One of my very favorite writers of both novels and short stories is Lewis Shiner. Lew writes these amazing, intricate gems. His novels are always something to clear the calendar for, reading events made more precious because they’re relatively infrequent. His short stories are likewise always a great pleasure, and have become reading events of their own.

The very good news for you today is that Lew has decided to start putting his short fiction online for free — this is old stuff AND new stuff — at his new Fiction Liberation Front site. In a manifesto explaining why, he says:

There’s been no living to be made from short stories in my lifetime. But short fiction endures because it provides a way of introducing writers to new readers, and because there are stories that need to be told at that length.

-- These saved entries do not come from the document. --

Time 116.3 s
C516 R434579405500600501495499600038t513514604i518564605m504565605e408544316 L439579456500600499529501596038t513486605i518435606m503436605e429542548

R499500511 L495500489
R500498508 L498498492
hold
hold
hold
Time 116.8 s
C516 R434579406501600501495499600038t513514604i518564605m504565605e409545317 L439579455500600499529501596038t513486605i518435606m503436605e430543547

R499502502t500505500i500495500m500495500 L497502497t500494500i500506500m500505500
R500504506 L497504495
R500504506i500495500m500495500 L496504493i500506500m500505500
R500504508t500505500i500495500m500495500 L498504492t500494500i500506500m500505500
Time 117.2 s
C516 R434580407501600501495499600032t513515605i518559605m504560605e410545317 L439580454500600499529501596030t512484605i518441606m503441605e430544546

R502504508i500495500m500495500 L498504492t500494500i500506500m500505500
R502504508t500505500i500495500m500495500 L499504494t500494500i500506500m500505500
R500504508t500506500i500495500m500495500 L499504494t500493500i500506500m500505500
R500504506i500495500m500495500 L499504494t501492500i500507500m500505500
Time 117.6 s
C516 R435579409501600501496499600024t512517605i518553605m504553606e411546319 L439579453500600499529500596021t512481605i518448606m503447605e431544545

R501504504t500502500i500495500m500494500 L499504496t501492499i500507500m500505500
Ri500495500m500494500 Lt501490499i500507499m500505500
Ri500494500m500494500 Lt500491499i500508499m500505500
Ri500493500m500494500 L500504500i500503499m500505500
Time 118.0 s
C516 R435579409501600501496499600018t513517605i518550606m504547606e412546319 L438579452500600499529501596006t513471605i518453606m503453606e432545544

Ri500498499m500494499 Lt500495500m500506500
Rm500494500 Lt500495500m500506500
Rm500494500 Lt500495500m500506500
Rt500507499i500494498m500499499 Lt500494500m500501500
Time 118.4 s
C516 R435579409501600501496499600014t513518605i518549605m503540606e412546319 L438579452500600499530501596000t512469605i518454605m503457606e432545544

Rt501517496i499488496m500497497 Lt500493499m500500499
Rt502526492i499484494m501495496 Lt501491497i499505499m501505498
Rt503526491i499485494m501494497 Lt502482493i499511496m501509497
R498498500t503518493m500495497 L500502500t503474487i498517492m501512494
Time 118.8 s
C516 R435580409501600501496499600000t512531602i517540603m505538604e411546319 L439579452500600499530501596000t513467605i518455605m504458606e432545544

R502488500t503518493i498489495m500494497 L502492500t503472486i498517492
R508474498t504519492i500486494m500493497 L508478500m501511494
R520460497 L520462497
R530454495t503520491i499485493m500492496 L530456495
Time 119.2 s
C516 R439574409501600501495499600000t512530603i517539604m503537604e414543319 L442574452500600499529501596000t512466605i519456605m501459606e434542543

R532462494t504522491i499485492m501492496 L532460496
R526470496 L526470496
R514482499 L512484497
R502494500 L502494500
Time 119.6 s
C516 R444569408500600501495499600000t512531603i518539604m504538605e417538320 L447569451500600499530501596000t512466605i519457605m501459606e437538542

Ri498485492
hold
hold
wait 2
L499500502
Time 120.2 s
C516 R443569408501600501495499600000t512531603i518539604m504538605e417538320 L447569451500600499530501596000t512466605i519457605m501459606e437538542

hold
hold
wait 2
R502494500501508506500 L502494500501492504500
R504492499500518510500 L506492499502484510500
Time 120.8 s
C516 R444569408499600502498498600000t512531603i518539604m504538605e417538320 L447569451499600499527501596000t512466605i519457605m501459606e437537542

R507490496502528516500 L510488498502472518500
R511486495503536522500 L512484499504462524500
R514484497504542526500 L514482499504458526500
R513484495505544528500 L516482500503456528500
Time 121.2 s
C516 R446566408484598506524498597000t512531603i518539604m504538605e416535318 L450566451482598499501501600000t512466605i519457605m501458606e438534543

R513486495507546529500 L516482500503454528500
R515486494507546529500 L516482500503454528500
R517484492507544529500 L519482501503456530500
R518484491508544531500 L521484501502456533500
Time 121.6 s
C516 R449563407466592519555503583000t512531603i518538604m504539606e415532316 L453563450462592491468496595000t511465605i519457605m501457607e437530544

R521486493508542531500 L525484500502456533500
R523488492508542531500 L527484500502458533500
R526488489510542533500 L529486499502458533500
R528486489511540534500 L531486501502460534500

For all these reasons I’ve decided to open myself to this uncertain future. Starting now, I plan to make all my short fiction and articles available on the web, both in HTML for easy browsing and in typeset PDFs for those who might want to print them. The process of conversion will take a while, but I hope to get to everything eventually, including a number of previously unpublished pieces.

I’ll also be adding new short fiction, music reviews, and articles from time to time, though I won’t guarantee that I won’t also publish short pieces elsewhere. I’m launching the site with three previously unpublished stories ("Straws," "Fear Itself," and "Golfing Vietnam") plus a major story from 2004 ("Perfidia") that’s had only limited circulation, and as a special bonus, my previously unpublished "vampire lawyer" screenplay, THE NEXT.

You read that right — you can go over there and read THREE previously unpublished stories; "Perfidia," which was originally published in Black Clock; and a vampire lawyer screenplay. If this isn’t a yay!worthy occasion, I don’t know what is.

So go over and give Lew your support. If it’s your first time reading his work, you won’t be disappointed.